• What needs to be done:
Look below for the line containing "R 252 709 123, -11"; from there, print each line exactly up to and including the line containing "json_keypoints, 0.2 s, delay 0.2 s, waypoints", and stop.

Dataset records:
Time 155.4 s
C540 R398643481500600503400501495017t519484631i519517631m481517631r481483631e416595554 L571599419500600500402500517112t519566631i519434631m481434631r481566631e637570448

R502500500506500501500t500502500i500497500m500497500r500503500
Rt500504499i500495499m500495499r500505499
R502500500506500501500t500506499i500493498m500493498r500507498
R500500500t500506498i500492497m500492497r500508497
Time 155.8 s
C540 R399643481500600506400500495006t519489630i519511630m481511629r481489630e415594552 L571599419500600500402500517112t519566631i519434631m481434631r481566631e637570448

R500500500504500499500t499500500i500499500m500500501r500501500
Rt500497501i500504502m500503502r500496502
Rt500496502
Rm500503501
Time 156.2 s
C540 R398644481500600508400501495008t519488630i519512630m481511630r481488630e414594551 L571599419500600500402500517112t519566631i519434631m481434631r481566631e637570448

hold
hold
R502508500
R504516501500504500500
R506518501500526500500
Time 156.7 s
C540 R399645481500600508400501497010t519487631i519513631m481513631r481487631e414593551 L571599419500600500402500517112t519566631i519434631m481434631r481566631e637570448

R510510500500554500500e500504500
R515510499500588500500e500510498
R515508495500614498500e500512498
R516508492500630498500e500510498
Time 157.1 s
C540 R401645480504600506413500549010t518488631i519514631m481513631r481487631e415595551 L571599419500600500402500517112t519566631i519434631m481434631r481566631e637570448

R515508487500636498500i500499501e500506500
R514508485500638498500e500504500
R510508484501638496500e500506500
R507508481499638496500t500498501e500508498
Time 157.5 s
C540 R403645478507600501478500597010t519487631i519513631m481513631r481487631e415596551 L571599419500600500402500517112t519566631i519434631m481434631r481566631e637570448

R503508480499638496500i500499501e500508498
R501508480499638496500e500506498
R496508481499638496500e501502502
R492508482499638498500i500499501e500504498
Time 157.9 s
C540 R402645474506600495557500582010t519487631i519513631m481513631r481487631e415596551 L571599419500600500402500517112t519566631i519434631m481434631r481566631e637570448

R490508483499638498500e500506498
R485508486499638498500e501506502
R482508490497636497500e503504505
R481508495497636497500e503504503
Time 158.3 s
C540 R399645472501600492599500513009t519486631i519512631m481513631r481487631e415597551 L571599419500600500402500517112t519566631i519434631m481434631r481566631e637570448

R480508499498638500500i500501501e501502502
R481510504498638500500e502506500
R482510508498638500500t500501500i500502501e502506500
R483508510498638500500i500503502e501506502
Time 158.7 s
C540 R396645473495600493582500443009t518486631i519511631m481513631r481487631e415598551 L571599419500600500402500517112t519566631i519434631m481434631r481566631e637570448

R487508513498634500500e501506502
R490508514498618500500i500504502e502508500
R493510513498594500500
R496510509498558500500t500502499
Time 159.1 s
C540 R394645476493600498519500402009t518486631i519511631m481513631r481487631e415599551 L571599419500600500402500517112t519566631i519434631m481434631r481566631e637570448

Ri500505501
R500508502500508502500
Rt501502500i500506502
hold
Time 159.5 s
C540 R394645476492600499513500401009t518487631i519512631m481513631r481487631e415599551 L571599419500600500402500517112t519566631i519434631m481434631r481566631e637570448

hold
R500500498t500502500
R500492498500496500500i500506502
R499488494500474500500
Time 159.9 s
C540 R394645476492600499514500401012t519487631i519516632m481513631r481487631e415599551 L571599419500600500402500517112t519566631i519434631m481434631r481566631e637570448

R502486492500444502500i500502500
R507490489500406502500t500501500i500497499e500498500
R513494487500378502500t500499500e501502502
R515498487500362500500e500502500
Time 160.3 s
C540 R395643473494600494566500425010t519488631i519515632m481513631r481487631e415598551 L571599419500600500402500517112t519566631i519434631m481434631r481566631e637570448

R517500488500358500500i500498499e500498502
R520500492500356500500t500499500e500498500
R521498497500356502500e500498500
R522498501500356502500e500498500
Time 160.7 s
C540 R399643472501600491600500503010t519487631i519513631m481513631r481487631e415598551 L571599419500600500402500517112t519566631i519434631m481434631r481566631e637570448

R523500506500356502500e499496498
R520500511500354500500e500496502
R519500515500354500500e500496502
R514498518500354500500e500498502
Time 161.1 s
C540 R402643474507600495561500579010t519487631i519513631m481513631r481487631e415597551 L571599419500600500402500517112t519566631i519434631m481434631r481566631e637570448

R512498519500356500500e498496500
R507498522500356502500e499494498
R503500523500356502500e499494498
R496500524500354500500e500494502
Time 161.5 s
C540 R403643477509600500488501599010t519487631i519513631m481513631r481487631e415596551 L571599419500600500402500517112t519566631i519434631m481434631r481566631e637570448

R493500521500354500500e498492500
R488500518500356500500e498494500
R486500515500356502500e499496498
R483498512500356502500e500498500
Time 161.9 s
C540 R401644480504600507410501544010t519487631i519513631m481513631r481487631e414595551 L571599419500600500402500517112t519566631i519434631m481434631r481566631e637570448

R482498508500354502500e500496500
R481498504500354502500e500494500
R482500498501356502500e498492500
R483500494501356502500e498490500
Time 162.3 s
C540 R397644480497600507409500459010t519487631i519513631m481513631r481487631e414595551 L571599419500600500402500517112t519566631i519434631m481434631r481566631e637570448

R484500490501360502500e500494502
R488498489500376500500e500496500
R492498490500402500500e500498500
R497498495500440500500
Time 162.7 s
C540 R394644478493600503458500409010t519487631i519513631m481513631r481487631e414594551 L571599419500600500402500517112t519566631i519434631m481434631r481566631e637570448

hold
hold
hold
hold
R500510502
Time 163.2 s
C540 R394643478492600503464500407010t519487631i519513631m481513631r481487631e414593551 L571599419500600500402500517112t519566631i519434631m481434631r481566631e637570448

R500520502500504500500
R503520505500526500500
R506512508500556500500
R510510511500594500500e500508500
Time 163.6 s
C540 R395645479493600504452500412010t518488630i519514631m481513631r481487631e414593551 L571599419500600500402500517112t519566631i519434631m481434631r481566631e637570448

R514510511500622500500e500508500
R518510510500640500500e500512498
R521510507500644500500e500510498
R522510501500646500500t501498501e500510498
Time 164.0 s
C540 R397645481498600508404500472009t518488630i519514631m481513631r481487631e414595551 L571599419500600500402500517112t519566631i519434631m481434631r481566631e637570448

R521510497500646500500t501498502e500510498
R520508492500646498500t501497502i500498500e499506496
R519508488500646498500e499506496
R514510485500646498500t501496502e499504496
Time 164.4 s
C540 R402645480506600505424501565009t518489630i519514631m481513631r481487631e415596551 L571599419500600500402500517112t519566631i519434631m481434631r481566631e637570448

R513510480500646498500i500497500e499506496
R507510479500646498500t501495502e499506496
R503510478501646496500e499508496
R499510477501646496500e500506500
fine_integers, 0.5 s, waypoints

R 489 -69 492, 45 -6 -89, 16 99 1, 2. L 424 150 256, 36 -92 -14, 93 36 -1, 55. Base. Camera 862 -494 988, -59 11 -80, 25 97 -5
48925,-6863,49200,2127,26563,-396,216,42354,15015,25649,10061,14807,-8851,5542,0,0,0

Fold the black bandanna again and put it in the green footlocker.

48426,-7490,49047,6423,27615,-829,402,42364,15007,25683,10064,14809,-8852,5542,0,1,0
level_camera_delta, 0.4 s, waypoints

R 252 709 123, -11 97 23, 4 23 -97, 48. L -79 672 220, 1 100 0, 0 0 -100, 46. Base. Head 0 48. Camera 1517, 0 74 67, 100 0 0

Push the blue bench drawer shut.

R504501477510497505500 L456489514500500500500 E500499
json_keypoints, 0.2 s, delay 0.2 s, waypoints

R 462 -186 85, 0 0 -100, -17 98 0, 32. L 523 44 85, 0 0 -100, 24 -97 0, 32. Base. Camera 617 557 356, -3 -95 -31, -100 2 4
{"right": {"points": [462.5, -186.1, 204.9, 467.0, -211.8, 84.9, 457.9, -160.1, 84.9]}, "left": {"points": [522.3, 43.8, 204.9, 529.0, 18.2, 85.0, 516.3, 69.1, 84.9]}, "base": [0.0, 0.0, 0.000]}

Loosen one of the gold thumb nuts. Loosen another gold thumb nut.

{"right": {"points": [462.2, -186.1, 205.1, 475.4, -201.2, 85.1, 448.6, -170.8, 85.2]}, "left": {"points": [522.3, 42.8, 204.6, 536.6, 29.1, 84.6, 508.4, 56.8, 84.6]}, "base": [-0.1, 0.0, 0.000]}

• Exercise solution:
R 252 709 123, -11 97 23, 4 23 -97, 48. L -79 672 220, 1 100 0, 0 0 -100, 46. Base. Head 0 48. Camera 1517, 0 74 67, 100 0 0

Push the blue bench drawer shut.

R504501477510497505500 L456489514500500500500 E500499
json_keypoints, 0.2 s, delay 0.2 s, waypoints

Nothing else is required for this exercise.